Must be my old eyes. Can't read a word.

5. May 5, 2015

### Jimmy87

I have just changed the question to a word doc as the jpg was too small.

6. May 5, 2015

### Jimmy87

Sorry! Yes it was very small

7. May 5, 2015

### BvU

Good. So we are in the right place: a homework forum with a problem statement (plus all variables and given/known data), relevant equations (well, one, to start with) and an attempt at solution.

The diagram in the word document can't be the diagram you have seen, because there is a lot more to see than just the two emf sources.

And I'm quite convinced that you can fill in the blanks (or rather: write the answers on the dots).
(b) (i) 1 is easy. Oblige me.
(b) (i) 2 well, since we've brought along good old Kirchoff, let's assume his law holds: 0 (zero) Volts would seem a good answer to me. Do you agree ?

The fact that we are looking at a (b) part, more specifically at a (b) (i) part, makes me suspect there is more to follow !

(And I'm curious to see the diagram you describe in post #1 !! Who knows we will need another equation - one connecting voltage and current)

By the way, connecting a flat car battery to a charger (or a full battery in another car to jump-start (*)) generally causes a hefty spray of sparks to fly !

(*) make sure the other car has the engine running when you have to do this in practice

--

8. May 5, 2015

### Jimmy87

Thanks. I can easily get the answers. b (i) is the sum of the internal resistance which is 0.80 Ohms and b (ii) is the driving emf minus the battery emf which is 6.4V. I can do the questions easily but I just really don't understand how the circuit works to charge the battery.

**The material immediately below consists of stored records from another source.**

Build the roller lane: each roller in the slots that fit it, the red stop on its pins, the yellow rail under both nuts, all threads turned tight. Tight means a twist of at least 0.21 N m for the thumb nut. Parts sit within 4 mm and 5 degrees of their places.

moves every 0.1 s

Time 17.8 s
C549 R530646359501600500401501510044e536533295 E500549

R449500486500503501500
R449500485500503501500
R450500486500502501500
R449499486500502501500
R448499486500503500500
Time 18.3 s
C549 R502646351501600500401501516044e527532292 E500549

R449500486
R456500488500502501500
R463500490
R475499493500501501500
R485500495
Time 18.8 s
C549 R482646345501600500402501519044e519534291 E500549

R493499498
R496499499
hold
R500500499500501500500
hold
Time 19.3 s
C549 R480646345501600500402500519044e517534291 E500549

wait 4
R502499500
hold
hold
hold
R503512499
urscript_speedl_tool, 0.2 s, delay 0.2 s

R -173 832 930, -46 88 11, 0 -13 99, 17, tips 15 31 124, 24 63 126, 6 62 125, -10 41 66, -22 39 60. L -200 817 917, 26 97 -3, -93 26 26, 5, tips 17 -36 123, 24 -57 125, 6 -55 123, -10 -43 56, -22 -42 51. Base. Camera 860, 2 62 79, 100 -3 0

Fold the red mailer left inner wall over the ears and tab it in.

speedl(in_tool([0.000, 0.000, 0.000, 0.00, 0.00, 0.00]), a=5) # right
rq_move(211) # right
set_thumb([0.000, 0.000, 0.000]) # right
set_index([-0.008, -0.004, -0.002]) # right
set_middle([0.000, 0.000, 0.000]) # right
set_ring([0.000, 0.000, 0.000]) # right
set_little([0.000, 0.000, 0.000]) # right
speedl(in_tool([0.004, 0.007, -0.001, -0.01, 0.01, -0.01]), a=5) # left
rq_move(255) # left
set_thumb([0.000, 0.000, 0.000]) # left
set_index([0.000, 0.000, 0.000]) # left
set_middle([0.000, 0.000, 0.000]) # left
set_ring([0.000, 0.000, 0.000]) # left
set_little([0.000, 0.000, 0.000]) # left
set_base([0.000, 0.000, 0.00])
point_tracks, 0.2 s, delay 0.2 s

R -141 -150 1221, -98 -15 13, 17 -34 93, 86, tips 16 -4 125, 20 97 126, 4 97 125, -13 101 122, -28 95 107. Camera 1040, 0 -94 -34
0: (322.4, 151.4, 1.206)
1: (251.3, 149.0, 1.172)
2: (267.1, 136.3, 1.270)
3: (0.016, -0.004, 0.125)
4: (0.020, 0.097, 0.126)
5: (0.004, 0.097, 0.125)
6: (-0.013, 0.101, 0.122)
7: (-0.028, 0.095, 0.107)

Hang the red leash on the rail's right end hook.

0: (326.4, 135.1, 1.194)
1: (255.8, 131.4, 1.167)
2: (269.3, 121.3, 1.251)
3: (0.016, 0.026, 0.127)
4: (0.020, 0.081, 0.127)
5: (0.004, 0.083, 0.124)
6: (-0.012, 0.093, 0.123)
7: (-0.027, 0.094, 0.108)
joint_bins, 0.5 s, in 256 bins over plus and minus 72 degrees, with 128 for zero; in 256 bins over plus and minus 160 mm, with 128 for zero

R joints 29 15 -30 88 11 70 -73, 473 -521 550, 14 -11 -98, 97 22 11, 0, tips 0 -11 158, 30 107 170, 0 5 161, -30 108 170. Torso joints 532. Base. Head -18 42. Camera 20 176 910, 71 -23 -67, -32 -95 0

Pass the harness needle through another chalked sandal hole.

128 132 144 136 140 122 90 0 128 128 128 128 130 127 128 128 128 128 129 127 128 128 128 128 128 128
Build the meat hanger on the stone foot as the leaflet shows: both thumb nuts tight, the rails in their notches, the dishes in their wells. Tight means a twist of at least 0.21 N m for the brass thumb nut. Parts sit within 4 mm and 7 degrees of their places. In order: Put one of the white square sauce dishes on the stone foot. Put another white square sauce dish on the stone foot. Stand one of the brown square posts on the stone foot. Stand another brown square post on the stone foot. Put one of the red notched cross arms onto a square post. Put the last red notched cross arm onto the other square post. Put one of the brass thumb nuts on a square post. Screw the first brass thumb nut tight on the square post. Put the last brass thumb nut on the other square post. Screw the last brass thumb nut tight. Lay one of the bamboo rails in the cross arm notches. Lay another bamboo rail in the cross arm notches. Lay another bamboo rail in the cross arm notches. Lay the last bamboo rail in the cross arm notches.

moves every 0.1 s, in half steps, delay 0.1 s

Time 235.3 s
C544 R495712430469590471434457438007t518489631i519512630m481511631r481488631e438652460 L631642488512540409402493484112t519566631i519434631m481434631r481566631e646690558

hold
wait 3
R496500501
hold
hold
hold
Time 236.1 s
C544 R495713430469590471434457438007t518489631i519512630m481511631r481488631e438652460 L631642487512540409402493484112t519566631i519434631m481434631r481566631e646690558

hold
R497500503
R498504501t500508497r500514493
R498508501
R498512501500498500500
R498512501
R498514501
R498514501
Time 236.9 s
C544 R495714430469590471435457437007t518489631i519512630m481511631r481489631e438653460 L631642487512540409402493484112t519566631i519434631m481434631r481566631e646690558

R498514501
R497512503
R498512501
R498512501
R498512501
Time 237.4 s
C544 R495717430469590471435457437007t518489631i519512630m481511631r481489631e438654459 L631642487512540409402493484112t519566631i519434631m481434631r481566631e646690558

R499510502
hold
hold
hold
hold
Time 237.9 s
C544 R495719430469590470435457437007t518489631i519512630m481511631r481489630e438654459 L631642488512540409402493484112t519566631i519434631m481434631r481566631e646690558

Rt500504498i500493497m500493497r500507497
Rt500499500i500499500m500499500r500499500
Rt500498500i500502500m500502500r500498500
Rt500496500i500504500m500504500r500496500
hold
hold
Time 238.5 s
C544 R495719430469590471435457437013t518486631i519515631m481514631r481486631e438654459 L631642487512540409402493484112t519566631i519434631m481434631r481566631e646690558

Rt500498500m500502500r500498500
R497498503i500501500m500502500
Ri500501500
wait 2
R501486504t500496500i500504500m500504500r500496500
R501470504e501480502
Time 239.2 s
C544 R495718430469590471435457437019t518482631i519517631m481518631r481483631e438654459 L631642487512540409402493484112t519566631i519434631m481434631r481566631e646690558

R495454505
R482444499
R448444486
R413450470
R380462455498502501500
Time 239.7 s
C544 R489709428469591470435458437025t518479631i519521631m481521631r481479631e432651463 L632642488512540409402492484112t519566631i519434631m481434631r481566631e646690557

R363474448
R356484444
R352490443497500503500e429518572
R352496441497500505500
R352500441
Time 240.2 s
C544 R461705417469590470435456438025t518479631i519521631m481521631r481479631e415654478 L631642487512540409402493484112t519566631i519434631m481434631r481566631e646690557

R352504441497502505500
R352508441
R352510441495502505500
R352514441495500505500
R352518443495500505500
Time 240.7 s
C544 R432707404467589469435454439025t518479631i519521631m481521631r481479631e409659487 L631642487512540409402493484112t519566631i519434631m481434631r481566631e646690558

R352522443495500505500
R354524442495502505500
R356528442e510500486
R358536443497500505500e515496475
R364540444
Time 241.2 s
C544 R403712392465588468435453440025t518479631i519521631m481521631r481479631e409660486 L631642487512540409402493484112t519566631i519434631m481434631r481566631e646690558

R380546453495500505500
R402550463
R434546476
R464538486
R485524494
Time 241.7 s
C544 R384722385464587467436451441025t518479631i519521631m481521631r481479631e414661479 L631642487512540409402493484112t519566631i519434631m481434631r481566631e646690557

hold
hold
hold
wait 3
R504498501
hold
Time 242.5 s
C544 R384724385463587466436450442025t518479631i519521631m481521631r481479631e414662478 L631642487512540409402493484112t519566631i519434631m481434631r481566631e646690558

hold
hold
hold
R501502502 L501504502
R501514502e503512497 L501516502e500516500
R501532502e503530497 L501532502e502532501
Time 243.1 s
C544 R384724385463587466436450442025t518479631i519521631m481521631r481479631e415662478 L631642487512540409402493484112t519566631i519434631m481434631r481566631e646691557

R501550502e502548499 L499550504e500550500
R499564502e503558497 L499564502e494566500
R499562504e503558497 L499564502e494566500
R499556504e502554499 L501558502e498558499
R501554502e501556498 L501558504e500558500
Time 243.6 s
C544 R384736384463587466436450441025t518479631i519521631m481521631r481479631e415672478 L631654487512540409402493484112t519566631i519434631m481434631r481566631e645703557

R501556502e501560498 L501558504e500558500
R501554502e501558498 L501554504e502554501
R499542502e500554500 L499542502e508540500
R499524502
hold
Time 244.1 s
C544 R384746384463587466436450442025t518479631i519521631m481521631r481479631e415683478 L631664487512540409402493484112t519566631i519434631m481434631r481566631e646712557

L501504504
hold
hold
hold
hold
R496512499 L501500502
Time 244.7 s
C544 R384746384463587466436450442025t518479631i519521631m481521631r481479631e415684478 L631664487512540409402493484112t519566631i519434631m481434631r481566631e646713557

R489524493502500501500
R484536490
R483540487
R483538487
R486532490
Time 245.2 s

Am I correct in saying that if you do the loop rule there is a voltage gain of 14V and a voltage drop of 7.6V across the battery. Does the rest get dropped across the internal resistance? What is it that is charging the battery? Is it the fact that the battery charger drives current backwards through the battery?

9. May 5, 2015

### BvU

I would maintain (b) (ii) zero volt: there is a voltage drop of 6.4 V over the two resistors. So yes, the 'rest gets dropped' over the internal resistors (assuming the cabling has negligible resistance).

It (and now we bring in uncle Ohm's law) causes a current of 6.4 V/0.8 $\Omega$ = 8 A (or am I now giving away (b) (i) 3 or (b) (ii) 1 ?). That is litterally pumped into the flat battery and does some obscure electrochemical work to charge it untill it's full. Then, when disconnected from the charger and re-installed in the car, it can deliver the nominal 12 V again.

10. May 5, 2015

### Jimmy87

Ah ok that makes sense thanks. So how would you find the power delivered to the battery being charged - would it be P = V I = 7.6V x 8A = 60.8W. I am confused whether the voltage drop across the battery is 7.6V as this seems to also be the emf of the battery which is confusing?

11. May 5, 2015

### BvU

Yeah, the voltage drop over the flat battery is 7.6 V. At least:

By the time it is fully charged, it should be 12 V again (at least if that is the nominal voltage of the thing).

Google "how does a car battery work" to find out more.

 I did and Wikipedia says flat means 11.7 V -- perhaps your exercise battery is an 8 V battery.
Anyway: you need a hgher voltage than the battery gives off to charge it -- otherwise there simply won't be any current flowing.